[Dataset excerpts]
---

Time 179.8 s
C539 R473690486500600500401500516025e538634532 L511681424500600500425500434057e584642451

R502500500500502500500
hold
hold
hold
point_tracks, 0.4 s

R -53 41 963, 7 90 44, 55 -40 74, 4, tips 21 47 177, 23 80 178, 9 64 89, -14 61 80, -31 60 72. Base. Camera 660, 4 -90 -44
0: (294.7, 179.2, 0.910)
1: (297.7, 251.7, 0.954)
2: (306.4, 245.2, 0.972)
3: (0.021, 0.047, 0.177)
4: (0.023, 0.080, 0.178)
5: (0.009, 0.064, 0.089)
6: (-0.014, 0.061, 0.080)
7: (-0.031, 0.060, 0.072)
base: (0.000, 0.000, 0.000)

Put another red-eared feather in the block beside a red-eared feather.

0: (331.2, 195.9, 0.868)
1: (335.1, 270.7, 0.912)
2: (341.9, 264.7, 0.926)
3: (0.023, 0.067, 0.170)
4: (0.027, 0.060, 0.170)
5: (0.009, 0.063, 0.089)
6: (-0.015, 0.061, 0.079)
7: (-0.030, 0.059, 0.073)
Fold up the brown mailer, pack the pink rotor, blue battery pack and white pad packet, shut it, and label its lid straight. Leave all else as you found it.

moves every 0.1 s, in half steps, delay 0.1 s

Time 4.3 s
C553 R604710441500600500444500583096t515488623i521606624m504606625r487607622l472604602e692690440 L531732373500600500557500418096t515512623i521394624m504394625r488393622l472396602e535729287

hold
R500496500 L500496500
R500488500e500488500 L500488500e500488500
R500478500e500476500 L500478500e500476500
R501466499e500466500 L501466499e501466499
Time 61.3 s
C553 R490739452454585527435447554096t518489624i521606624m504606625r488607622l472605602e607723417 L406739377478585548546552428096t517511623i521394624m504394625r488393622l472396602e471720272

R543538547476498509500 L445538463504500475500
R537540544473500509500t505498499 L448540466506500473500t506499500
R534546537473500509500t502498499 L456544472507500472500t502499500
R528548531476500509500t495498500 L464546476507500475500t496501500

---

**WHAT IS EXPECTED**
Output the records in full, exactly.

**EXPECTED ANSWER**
Time 179.8 s
C539 R473690486500600500401500516025e538634532 L511681424500600500425500434057e584642451

R502500500500502500500
hold
hold
hold
point_tracks, 0.4 s

R -53 41 963, 7 90 44, 55 -40 74, 4, tips 21 47 177, 23 80 178, 9 64 89, -14 61 80, -31 60 72. Base. Camera 660, 4 -90 -44
0: (294.7, 179.2, 0.910)
1: (297.7, 251.7, 0.954)
2: (306.4, 245.2, 0.972)
3: (0.021, 0.047, 0.177)
4: (0.023, 0.080, 0.178)
5: (0.009, 0.064, 0.089)
6: (-0.014, 0.061, 0.080)
7: (-0.031, 0.060, 0.072)
base: (0.000, 0.000, 0.000)

Put another red-eared feather in the block beside a red-eared feather.

0: (331.2, 195.9, 0.868)
1: (335.1, 270.7, 0.912)
2: (341.9, 264.7, 0.926)
3: (0.023, 0.067, 0.170)
4: (0.027, 0.060, 0.170)
5: (0.009, 0.063, 0.089)
6: (-0.015, 0.061, 0.079)
7: (-0.030, 0.059, 0.073)
Fold up the brown mailer, pack the pink rotor, blue battery pack and white pad packet, shut it, and label its lid straight. Leave all else as you found it.

moves every 0.1 s, in half steps, delay 0.1 s

Time 4.3 s
C553 R604710441500600500444500583096t515488623i521606624m504606625r487607622l472604602e692690440 L531732373500600500557500418096t515512623i521394624m504394625r488393622l472396602e535729287

hold
R500496500 L500496500
R500488500e500488500 L500488500e500488500
R500478500e500476500 L500478500e500476500
R501466499e500466500 L501466499e501466499
Time 61.3 s
C553 R490739452454585527435447554096t518489624i521606624m504606625r488607622l472605602e607723417 L406739377478585548546552428096t517511623i521394624m504394625r488393622l472396602e471720272

R543538547476498509500 L445538463504500475500
R537540544473500509500t505498499 L448540466506500473500t506499500
R534546537473500509500t502498499 L456544472507500472500t502499500
R528548531476500509500t495498500 L464546476507500475500t496501500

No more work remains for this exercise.